He descubierto en el libro de Rosa Montero, La buena suerte, muchas cosas. La primera es que la suerte no viene dado, sino que es más bien algo que se busca. Que me lo digan a mí, que en medio de una explosión tecnológica, en donde mi dos herramientas principales de trabajo, ordenador y móvil, se estropearon a la vez, llegó esta novela a mi casa. Yo estaba como pollo sin cabeza, estresada, frustrada, paralizada. En septiembre hay una cuesta de la que se habla poco, pero que todos conocemos, y yo en vez de subirla la estaba bajando. Y, entonces, llega el cartero con su traje amarillo y azul, su carrito de tela y saca un sobre que reza La buena suerte. Como no tenía móvil ni ordenador, comencé a leer el libro que me tendió en cuanto cerré la puerta. Y ahí estaba Rosa, directa y decidida a cambiar mi percepción de las cosas.


La buena suerte de Rosa Montero es una historia sencilla por fuera, pero compleja por dentro. Comienza como si el argumento se desarrollase en una pequeña sala con una tenue bombilla que pende del techo. No hay mucha luz al principio ni tampoco mucha esperanza. 

Pablo, un reputado arquitecto, atisba un piso en venta junto a las vías en una localidad llamada Pozonegro. El piso da pena y el pueblo, también. Pero él, rico, famoso, en su mejor momento a nivel profesional, va y compra el inmueble. No sabe por qué, pero quiere desconectar del mundo en ese agujero sucio y gris que es todo lo contrario a sus obras arquitectónicas. Y es que la vida de Pablo tiene mucho drama. En Pozonegro desfilan los personajes como pinceladas de claroscuro en un cuadro de Caravaggio. Son personajes decadentes, con sus circunstancias vitales y sus ambiciones materiales o trascendentales. Y, entre todos ellos, Raluca, la rumana que trabaja en El Goliat, el único supermercado del pueblo y el único lugar, posiblemente, limpio del mismo. Limpito como su corazón. Raluca es el único personaje que, dentro de esa pequeña sala en la que cuelga una triste bombilla, sube las persianas y deja entrar la luz del sol. 

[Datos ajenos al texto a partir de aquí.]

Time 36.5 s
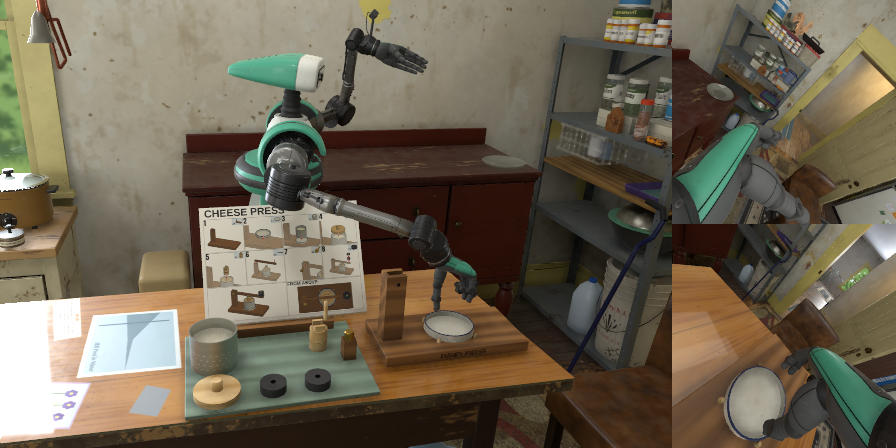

A partir de aquí, una historia a priori sencilla. Pablo va rehaciendo su puzle con las piezas que Pozonegro le va dando, va entendiendo el sentido de la vida y, sobre todo, consigue darse de nuevo una oportunidad. Cuando estamos con Pablo, porque en La buena suerte de Rosa Montero, un narrador omnisciente nos va consiguiendo una cita con cada personaje, reflexionamos sobre el Mal y sobre lo difícil que es perdonarse a uno mismo. 

A veces, mientras leía, pensaba que si hubiese sido por Pablo, la historia, realmente, no habría avanzado. Menos mal que estaba Raluca. La buena suerte también habla de amor, aunque me parece que el personaje de Raluca encarna sobre todo el amor por la vida, más que el amor sentimental que lo hay y mucho en La buena suerte. Aun así, a mí me parecía que, cuando Pablo ama a Raluca, ama, realmente, a la vida. 

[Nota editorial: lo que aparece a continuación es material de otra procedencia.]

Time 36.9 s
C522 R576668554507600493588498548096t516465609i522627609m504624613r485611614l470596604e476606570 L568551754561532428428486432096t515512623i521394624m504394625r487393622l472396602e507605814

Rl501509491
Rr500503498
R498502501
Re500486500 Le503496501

Así, Pablo va reconstruyéndose en un piso que, como él, necesita una buena reforma, se va enamorando de nuevo de la vida y nos habla de casi todo. Rosa Montero ha introducido temas como el maltrato animal, a través de una bolita de pelo preciosa que aparece en mitad de la historia y ha tirado de archivo para incluir escalofriantes noticias reales que ocurren en nuestro mundo convirtiendo La buena suerte en una crónica, en una novela de suspense, en una novela policiaca y en una novela de amor (por la vida). Pero, sobre todo, en una novela que refleja los rincones sucios del ser humano y, también, los rincones luminosos.

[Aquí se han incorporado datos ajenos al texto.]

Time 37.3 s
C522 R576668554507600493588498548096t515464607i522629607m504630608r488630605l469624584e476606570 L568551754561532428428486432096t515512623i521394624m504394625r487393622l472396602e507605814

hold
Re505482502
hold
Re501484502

Volvemos a la pequeña sala de la que pende una bombilla que titila. Sí. Ahora titila. Hace años que las persianas se atascaron y por desidia nadie nunca las va a arreglar. Pero, un día, alguien que no somos nosotros se percata del problema y decide arreglarlo. La luz del sol comienza a entrar, nos deslumbra. Como un acto reflejo, seguimos pulsando el encendedor de la luz eléctrica. Siempre queda un poso, un hábito, un miedo. Pero apenas se nota... Ahora sabemos que la luz del sol lo cubre todo.

Básicamente, así resumiría La buena suerte de Rosa Montero.